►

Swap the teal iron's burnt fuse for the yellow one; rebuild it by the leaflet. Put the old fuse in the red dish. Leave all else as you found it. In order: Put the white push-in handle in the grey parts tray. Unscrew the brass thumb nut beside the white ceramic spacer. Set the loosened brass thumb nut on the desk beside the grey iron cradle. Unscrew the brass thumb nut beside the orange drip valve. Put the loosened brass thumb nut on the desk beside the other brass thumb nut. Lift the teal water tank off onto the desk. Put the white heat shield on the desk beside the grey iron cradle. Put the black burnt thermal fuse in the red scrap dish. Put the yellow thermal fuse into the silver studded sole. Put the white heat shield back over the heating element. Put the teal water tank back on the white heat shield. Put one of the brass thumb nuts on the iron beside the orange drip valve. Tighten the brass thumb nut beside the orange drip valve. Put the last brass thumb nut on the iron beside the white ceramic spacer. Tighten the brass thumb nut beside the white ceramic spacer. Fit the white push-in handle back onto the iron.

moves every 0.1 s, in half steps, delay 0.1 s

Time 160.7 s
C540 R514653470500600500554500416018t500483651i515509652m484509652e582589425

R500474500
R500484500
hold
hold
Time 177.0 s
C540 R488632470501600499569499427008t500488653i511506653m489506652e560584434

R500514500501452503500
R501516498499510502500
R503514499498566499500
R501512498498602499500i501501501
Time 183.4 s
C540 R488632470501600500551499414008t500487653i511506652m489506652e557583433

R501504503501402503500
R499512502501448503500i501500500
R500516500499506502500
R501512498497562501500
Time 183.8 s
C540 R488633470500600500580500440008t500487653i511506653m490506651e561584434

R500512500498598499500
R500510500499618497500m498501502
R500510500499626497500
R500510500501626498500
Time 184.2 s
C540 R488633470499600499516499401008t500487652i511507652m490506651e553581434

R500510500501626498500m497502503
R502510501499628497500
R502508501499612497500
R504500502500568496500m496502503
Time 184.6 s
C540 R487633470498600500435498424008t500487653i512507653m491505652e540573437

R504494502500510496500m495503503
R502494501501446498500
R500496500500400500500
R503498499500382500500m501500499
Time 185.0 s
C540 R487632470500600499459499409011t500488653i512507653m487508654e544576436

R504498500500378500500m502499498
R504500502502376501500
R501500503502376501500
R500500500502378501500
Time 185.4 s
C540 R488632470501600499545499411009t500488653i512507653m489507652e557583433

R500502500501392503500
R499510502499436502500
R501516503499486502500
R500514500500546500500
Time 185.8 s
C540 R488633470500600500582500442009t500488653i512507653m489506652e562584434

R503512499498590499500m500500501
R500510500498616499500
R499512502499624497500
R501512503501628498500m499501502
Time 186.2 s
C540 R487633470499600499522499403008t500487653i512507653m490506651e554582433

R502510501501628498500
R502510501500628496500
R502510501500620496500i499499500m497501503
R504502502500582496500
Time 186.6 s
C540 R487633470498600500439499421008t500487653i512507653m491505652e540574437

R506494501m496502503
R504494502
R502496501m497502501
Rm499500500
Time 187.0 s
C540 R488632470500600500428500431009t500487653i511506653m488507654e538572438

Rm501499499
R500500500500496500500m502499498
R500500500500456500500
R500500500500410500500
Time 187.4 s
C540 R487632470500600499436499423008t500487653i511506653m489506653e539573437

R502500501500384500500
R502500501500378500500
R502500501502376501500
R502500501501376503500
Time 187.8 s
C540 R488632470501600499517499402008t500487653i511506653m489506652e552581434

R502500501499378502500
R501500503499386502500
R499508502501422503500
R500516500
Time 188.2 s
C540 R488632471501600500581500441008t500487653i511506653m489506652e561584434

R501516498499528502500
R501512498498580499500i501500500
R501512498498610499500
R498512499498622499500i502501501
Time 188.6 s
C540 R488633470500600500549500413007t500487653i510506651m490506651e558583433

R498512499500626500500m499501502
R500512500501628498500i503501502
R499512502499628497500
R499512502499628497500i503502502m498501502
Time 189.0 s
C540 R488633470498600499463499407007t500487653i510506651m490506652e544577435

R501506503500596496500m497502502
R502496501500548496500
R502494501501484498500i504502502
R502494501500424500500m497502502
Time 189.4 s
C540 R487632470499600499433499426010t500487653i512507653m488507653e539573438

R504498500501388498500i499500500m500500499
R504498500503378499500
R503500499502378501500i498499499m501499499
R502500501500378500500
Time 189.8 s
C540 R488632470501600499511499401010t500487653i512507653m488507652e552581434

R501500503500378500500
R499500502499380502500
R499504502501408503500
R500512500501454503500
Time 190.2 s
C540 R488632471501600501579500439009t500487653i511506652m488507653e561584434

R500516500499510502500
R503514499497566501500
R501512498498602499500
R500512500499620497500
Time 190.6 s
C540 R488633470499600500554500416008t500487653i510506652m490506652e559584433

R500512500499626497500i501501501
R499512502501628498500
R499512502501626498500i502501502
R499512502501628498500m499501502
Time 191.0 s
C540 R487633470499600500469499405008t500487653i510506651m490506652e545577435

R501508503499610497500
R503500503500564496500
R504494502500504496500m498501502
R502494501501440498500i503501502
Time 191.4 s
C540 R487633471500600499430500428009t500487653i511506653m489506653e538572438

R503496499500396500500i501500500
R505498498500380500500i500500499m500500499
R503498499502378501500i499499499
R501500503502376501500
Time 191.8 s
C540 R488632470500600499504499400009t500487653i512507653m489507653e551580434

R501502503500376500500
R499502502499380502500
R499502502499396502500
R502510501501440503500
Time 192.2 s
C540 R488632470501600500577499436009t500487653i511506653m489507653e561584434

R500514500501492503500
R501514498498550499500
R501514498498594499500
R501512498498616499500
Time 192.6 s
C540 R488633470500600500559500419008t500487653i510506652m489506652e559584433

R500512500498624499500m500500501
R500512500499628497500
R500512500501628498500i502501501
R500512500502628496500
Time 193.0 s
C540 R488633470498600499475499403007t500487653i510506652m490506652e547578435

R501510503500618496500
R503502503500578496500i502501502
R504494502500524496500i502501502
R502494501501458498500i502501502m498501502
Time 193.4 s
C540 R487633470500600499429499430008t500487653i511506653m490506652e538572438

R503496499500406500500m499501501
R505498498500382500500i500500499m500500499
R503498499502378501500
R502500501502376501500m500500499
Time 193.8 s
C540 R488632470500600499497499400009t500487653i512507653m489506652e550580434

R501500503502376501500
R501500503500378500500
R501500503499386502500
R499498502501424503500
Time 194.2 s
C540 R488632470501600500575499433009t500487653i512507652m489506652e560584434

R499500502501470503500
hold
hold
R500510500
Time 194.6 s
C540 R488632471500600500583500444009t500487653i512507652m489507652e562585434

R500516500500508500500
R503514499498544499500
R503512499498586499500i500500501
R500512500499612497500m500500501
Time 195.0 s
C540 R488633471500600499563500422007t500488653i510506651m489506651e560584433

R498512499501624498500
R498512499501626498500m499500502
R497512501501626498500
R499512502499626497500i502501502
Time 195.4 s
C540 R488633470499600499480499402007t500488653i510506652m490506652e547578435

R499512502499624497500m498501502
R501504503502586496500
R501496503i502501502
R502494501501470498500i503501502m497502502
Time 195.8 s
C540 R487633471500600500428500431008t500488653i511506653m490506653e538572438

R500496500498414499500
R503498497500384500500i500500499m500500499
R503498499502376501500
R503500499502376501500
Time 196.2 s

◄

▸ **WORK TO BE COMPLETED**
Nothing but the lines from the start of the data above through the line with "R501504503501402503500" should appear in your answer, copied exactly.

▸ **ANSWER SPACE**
Swap the teal iron's burnt fuse for the yellow one; rebuild it by the leaflet. Put the old fuse in the red dish. Leave all else as you found it. In order: Put the white push-in handle in the grey parts tray. Unscrew the brass thumb nut beside the white ceramic spacer. Set the loosened brass thumb nut on the desk beside the grey iron cradle. Unscrew the brass thumb nut beside the orange drip valve. Put the loosened brass thumb nut on the desk beside the other brass thumb nut. Lift the teal water tank off onto the desk. Put the white heat shield on the desk beside the grey iron cradle. Put the black burnt thermal fuse in the red scrap dish. Put the yellow thermal fuse into the silver studded sole. Put the white heat shield back over the heating element. Put the teal water tank back on the white heat shield. Put one of the brass thumb nuts on the iron beside the orange drip valve. Tighten the brass thumb nut beside the orange drip valve. Put the last brass thumb nut on the iron beside the white ceramic spacer. Tighten the brass thumb nut beside the white ceramic spacer. Fit the white push-in handle back onto the iron.

moves every 0.1 s, in half steps, delay 0.1 s

Time 160.7 s
C540 R514653470500600500554500416018t500483651i515509652m484509652e582589425

R500474500
R500484500
hold
hold
Time 177.0 s
C540 R488632470501600499569499427008t500488653i511506653m489506652e560584434

R500514500501452503500
R501516498499510502500
R503514499498566499500
R501512498498602499500i501501501
Time 183.4 s
C540 R488632470501600500551499414008t500487653i511506652m489506652e557583433

R501504503501402503500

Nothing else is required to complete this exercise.